Prerequisites and co-requisites |
- Sound knowledge of at least one object-oriented programming language (preferably Java).
- Basic knowledge of algorithms and data structures.
|
Course content |
In addition to databases and batch processing systems, stream processing systems form another class of tools that are used to store and process data. Stream processing systems are used in particular when processing unrestricted and / or unordered data and / or when low latency times are required. Knowledge of the associated concepts, models and algorithms is the basis for the efficient use of the tools (e.g. Apache Spark / Flink / Apex / Kafka) which are used for processing.
- Introduction to general concepts of stream processing: differences / similarities between services (online systems), batch processing systems (offline systems) and stream processing systems (near real-time systems), event streams, messaging Systems, unconstrained and / or disordered data, latency
- The concept of “time”: event time vs. processing time, stateful operations, handling of “late data” and watermarking, “windowed operations” based on the event time
- Relationships between state, streams and immutability
- Fault tolerance: micro-batching and checkpointing, idempotency, recovery
- Introduction to Apache Spark and Apache Kafka as stream processing platforms
- Get to know typical use cases for stream processing systems: complex event processing, stream analytics
- Architectures, programming models, challenges in processing data streams: parallel processing (e.g. load balancing, acknowledgment and redelivery), partitioned logs
- Algorithms and patterns for efficient processing of data streams: stream joins (stream table join, table table join, time dependency of joins), probabilistic data structures
- Best practices when using state-of-the-art stream processing platforms
|
Learning outcomes |
Students can:
- name essential concepts which form the basis for stream processing systems and their tasks.
- explain the similarities / differences between stream processing and batch processing systems as well as the relationships between the two paradigms.
- recognize typical use cases for stream processing systems and implement them with the help of state-of-the-art frameworks (e.g. Spark Structured Streaming, Apache Kafka).

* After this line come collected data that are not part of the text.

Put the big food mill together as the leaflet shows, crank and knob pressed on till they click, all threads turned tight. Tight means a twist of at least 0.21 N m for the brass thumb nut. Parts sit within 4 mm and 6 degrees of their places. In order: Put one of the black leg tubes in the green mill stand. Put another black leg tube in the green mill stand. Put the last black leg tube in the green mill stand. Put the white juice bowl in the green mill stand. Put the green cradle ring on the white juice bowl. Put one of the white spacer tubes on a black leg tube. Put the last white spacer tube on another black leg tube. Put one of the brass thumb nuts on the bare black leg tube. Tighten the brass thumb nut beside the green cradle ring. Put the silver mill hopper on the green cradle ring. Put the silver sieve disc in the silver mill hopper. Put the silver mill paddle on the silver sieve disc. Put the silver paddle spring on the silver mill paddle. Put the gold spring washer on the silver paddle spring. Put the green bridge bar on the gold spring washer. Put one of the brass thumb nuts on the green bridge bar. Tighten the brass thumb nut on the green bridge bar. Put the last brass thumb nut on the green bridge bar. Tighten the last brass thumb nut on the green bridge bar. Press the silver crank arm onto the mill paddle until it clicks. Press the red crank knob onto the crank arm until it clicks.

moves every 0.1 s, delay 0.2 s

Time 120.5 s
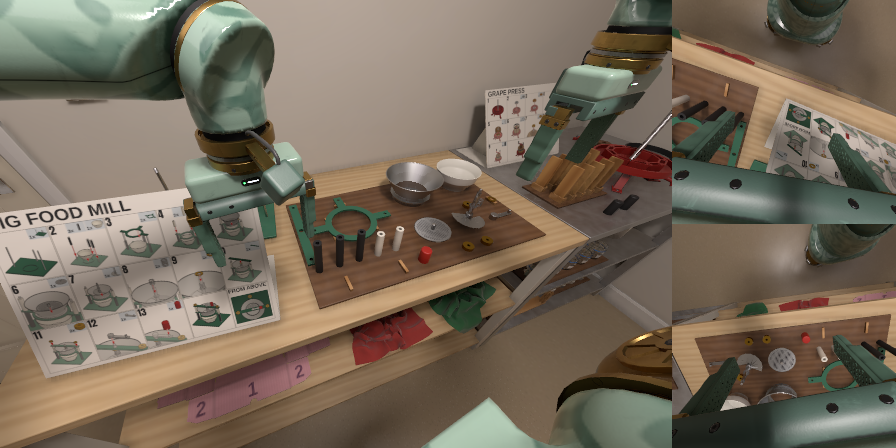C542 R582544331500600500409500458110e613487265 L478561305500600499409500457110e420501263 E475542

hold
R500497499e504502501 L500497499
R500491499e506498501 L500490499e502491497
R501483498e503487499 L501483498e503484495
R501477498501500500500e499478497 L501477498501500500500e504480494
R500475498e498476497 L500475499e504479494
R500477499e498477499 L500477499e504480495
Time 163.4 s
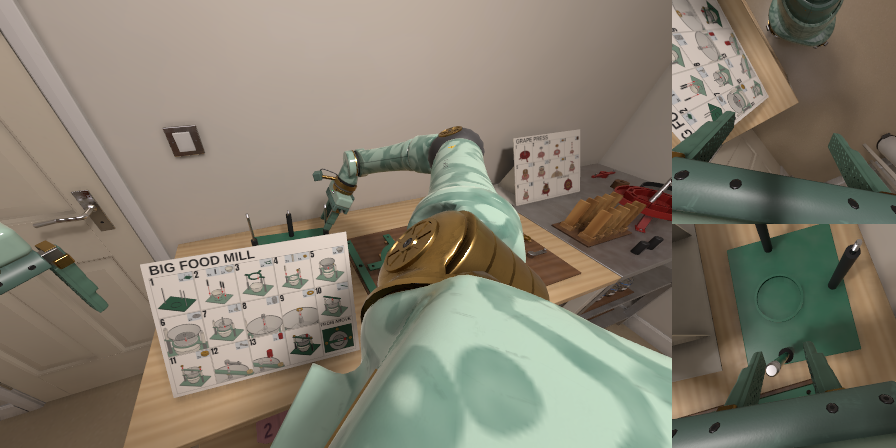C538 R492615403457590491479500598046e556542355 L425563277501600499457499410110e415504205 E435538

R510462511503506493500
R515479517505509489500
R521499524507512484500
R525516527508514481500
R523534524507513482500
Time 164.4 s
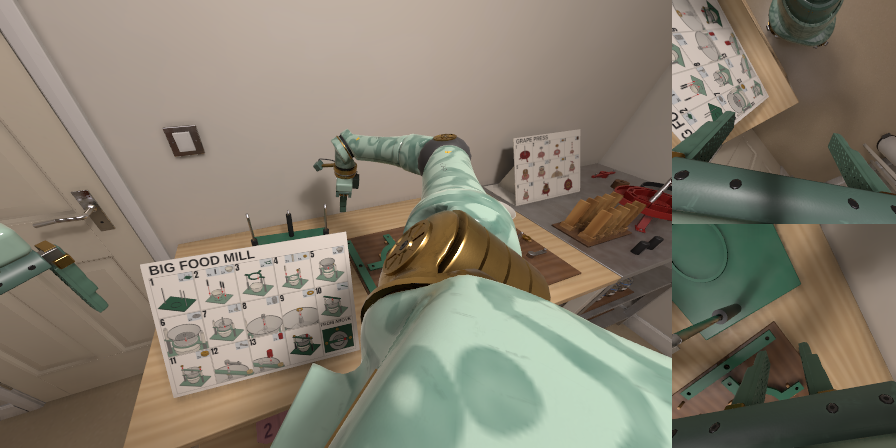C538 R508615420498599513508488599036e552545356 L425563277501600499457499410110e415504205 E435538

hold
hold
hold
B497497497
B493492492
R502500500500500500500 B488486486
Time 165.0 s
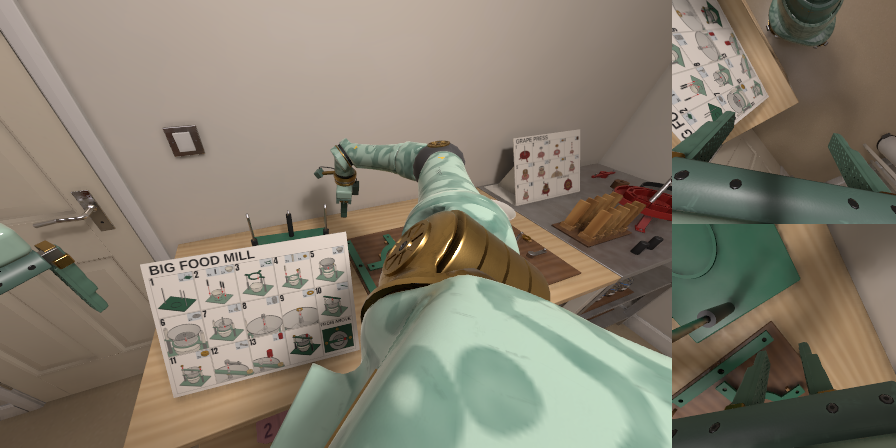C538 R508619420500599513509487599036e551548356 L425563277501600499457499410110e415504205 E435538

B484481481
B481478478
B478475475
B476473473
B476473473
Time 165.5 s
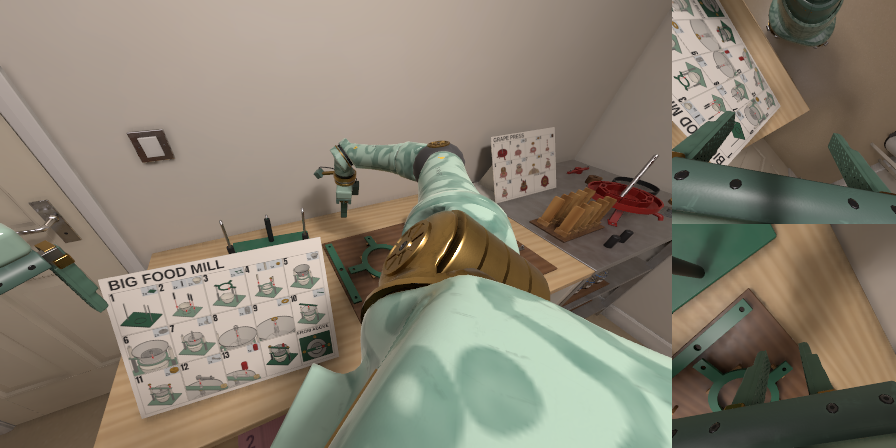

- explain the concept of "time" in the context of stream processing and take into account the associated challenges when implementing algorithms.

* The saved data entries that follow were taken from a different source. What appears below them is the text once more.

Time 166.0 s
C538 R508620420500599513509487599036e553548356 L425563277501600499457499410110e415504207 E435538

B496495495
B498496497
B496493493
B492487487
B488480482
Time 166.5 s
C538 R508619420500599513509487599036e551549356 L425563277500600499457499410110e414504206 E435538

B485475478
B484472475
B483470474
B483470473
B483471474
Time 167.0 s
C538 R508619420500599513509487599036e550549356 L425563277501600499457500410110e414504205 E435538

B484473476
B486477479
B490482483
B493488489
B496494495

- name fundamental patterns for efficient processing of data streams and use them in a targeted manner.
- compare different frameworks for stream processing based on their architecture or properties in practical use.

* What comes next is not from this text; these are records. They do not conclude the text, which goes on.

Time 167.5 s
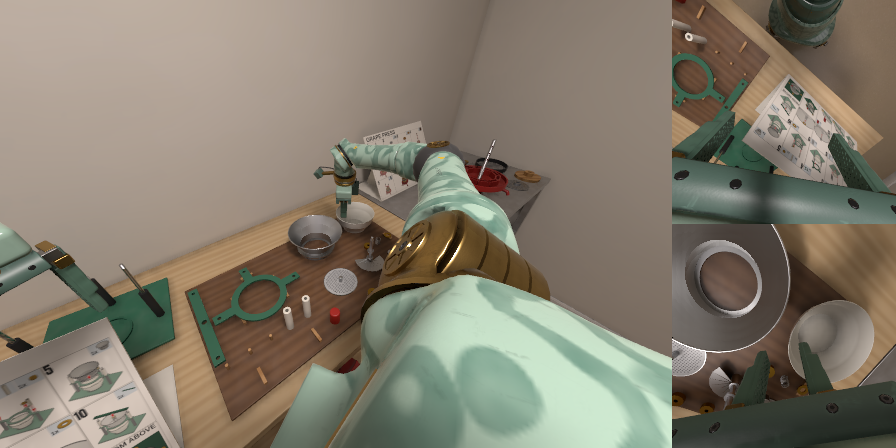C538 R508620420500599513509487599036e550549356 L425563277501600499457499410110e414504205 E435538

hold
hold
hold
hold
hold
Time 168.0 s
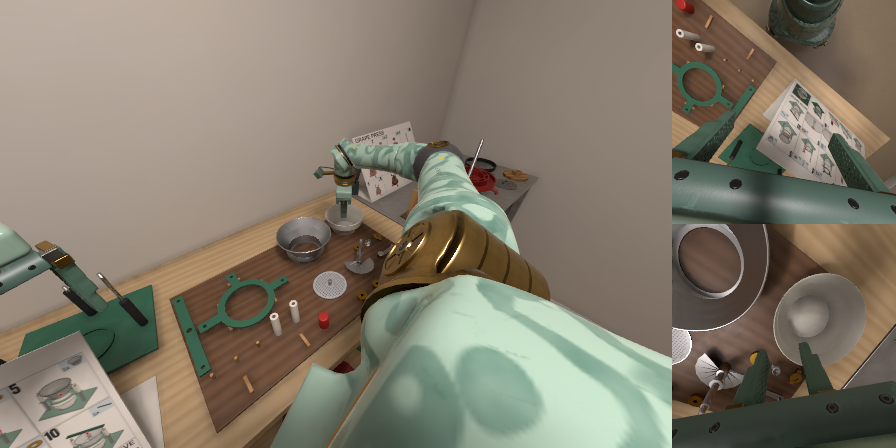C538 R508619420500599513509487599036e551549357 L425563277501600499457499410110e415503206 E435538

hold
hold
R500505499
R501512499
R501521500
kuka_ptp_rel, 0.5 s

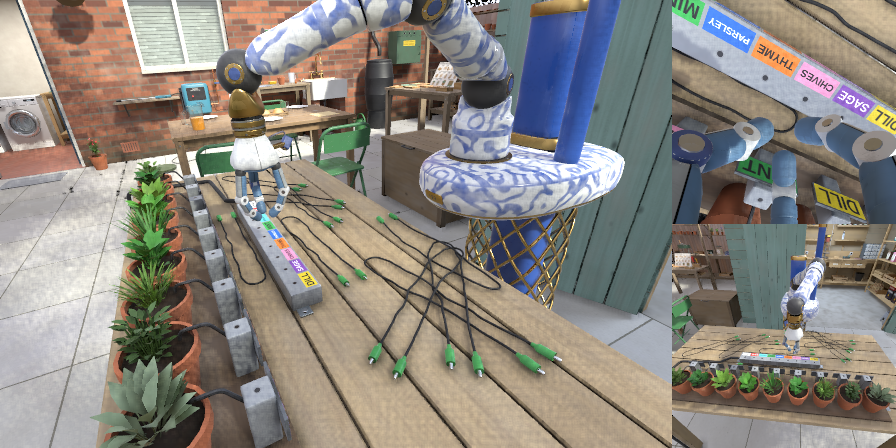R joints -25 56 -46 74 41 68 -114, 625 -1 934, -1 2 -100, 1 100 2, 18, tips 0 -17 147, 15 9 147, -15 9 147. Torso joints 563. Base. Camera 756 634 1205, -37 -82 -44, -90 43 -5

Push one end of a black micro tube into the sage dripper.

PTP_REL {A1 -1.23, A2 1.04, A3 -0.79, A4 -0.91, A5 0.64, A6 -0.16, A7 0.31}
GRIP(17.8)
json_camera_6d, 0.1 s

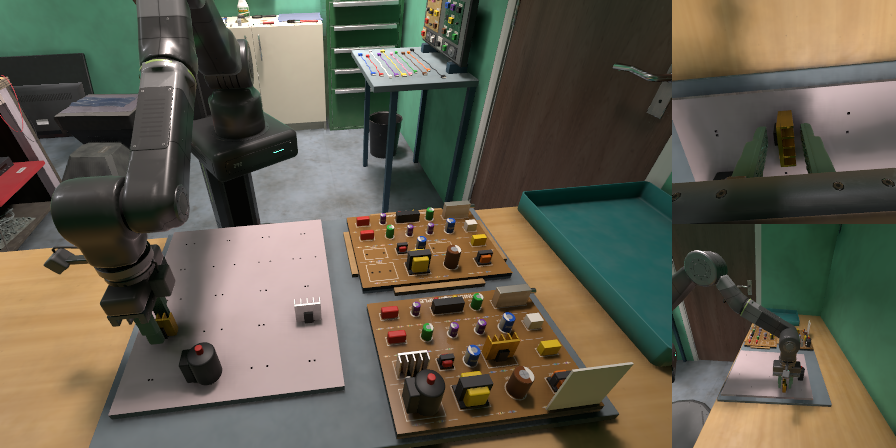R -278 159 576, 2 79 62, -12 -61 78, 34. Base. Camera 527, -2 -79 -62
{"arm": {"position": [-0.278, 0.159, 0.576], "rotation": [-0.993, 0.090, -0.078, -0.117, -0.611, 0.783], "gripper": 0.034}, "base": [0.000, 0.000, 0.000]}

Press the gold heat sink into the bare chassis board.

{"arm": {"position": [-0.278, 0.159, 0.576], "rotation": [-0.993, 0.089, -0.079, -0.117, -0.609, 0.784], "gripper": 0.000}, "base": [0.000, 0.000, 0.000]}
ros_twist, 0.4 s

- implement simple practical tasks with the help of state-of-the-art frameworks.
|
Planned learning activities and teaching methods |
Lecture plus in-class exercises (supplemented with flipped classroom elements) Guided processing of relevant literature Processing (analysis, design, implementation, testing, documenting and presentation) of case studies in small groups Discussions and dialogues in plenary to receive and give efficient feedback. |
Assessment methods and criteria |
Evaluation of the exercises (written elaboration / documentation, quality of the solution achieved, ...) Evaluation of the presentation of the exercises Evaluation of participation in the discourse (e.g. peer feedback) |
Comment |
None |
Recommended or required reading |
- Akidau, Tyler; Chernyak, Slava; Lax, Reuven (2018): Streaming systems: the what, where, when, and how of large-scale data processing. First edition. Sebastopol, CA: O’Reilly.
- Bifet, Albert (2017): Machine learning for data streams: with practical examples in MOA. Cambridge, Massachusetts: MIT Press (= Adaptive computation and machine learning series).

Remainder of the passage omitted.